Только что ушли от Аксиньи Захаровны Патап Максимыч и Дарья Сергевна, ушла и Параша, сказавши матери, что надо ей покормить Захарушку. Покормить-то она его немножко покормила, но тотчас же завалилась спать, проснулась вечером, плотно поужинала, потом опять на боковую. Стала звать к себе мужа, кричала, шумела, но никто не знал, куда тот девался.
Василий Борисыч сейчас после жены от тещи ушел; осталась больная одна-одинешенька. Хорошо, что Матрена пришла, а то бы недвижимой хозяйке дома ни достать, ни отдать чего-нибудь некому.

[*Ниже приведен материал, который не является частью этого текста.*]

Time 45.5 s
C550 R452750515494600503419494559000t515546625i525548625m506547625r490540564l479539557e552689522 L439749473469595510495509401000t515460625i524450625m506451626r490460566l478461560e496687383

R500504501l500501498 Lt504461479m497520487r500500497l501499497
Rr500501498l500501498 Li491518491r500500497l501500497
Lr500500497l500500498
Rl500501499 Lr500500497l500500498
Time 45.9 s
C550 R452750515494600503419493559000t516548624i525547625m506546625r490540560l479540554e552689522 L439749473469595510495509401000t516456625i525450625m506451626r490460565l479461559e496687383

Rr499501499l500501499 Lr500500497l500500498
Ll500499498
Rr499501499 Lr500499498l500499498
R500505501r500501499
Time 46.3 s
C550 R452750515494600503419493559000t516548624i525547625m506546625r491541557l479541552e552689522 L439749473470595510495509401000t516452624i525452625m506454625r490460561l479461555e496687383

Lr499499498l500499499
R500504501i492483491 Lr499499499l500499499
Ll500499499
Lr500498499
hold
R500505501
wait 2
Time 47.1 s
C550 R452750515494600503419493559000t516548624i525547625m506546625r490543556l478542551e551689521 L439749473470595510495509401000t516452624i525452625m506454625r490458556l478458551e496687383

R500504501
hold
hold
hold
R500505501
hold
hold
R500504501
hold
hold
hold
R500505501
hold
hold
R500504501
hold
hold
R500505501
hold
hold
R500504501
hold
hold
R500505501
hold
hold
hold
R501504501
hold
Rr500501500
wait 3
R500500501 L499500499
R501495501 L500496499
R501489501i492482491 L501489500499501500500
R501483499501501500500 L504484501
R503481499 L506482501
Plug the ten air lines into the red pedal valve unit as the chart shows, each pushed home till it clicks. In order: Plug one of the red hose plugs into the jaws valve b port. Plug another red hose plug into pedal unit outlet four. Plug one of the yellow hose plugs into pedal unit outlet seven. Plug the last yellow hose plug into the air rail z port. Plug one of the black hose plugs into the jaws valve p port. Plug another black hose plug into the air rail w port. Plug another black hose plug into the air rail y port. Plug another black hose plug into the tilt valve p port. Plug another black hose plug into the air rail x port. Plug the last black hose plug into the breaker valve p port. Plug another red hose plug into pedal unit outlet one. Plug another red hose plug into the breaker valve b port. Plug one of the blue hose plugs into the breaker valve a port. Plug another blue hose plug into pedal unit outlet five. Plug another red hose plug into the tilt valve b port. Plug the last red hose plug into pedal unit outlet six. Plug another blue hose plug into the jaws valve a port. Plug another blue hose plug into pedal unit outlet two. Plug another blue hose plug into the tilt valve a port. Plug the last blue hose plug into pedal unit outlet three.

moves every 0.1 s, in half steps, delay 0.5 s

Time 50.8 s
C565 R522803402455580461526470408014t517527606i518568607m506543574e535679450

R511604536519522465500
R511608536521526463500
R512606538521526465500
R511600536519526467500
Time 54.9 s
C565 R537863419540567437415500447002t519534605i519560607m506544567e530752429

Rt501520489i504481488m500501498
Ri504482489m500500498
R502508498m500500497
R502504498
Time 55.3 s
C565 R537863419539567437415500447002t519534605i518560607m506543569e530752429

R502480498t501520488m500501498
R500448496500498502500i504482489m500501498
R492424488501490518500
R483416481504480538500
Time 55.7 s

С тоски, что ни день, ни ночь в тестевом доме не покидала Василья Борисыча, вышел он на улицу и завернул в токарни. Работники всегда бывают чутки к хозяйским делам, давно они уже заметили, что Патап Максимыч зятя в грош не ставит, на каждом шагу глумится над ним и считает ни на что не годным. И от первого до последнего батрака все они не уважали Василья Борисыча, обходились с ним запанибрата и в глаза даже насмехались над ним. Пришлось рогожскому посланнику молчать да терпеть. Года полтора перед тем был он славим по всему старообрядству как сведущий в уставах человек, был принимаем в самых богатых домах «древлего благочестия», а теперь до того дошел, что последний из тестевых батраков смеется над ним в глаза безбоязно и безнаказанно!